Note: In the implementation using read above, you'll run into trouble if you (or some other client of get_password) passes along special shell characters in the prompt (e.g. $/"/'/etc). Ideally, you should escape the prompt string before passing it along to the shell. Unfortunately, Shellwords isn't available in Ruby 1.8. Fortunately, it's easy to backport the relevant bits yourself (specifically shellescape). With that, you can make this slight modification:

  def get_password(prompt="Password: ")
    `read -s -p #{Shellwords.shellescape(prompt)} password; echo $password`.chomp
  end

---

I mentioned a couple problems with the use of read -s -p in a comment below:

Well, the 1.8 case is a little janky; it doesn't allow for backslashes, unless you hit backslash twice: "The backslash character `\' may be used to remove any special meaning for the next character read and for line continuation." Also: "The characters in the value of the IFS variable are used to split the line into words. " This should probably be fine for most little scripts, but you'd probably want something more robust for larger applications.

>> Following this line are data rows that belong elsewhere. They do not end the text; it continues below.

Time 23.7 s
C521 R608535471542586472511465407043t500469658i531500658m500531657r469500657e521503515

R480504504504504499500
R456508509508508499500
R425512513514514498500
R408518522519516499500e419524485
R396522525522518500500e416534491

We can fix some of those problems by rolling up our sleeves and doing this the hard with stty(1). An outline of what we need to do:

• Store the current terminal settings
• Turn of echoing
• Print the prompt & get user input
• Restore the terminal settings

We must also take care to restore the terminal settings when interrupted by signals and/or exceptions. The following code will properly handle job control signals (SIGINT/SIGTSTP/SIGCONT) while still playing nicely with any present signal handlers:

require 'shellwords'
def get_password(prompt="Password: ")
  new_sigint = new_sigtstp = new_sigcont = nil
  old_sigint = old_sigtstp = old_sigcont = nil

  # save the current terminal configuration
  term = `stty -g`.chomp
  # turn of character echo
  `stty -echo`

  new_sigint = Proc.new do
    `stty #{term.shellescape}`
    trap("SIGINT",  old_sigint)
    Process.kill("SIGINT", Process.pid)
  end

  new_sigtstp = Proc.new do
    `stty #{term.shellescape}`
    trap("SIGCONT", new_sigcont)
    trap("SIGTSTP", old_sigtstp)
    Process.kill("SIGTSTP", Process.pid)
  end

  new_sigcont = Proc.new do
    `stty -echo`
    trap("SIGCONT", old_sigcont)
    trap("SIGTSTP", new_sigtstp)
    Process.kill("SIGCONT", Process.pid)
  end

  # set all signal handlers
  old_sigint  = trap("SIGINT",  new_sigint)  || "DEFAULT"
  old_sigtstp = trap("SIGTSTP", new_sigtstp) || "DEFAULT"
  old_sigcont = trap("SIGCONT", new_sigcont) || "DEFAULT"

  print prompt
  password = STDIN.gets.chomp
  puts

  password
ensure
  # restore term and handlers
  `stty #{term.shellescape}`

  trap("SIGINT",  old_sigint)
  trap("SIGTSTP", old_sigtstp)
  trap("SIGCONT", old_sigcont)
end

Answer 4

There is a library called highline which works like this:

require 'rubygems'
require 'highline/import'

password = ask("Enter password: ") { |q| q.echo = false }
# do stuff with password

Answer 5

For ruby version 1.8 (or Ruby < 1.9) I used read shell builtin as mentioned by @Charles.

Putting the code thats just enough to prompt for user name & password, where user name will be echoed to screen while typing in however password typed in would be silent.

 userid = `read -p "User Name: " uid; echo $uid`.chomp
 passwd = `read -s -p "Password: " password; echo $password`.chomp

Answer 6

Best method from @eclectic923's answer:

require 'io/console'
password = STDIN.noecho(&:gets).chomp

For 1.9.3 (and above), this requires you adding require 'io/console' to your code.

Original Answer:

Ruby "Password" is another alternative.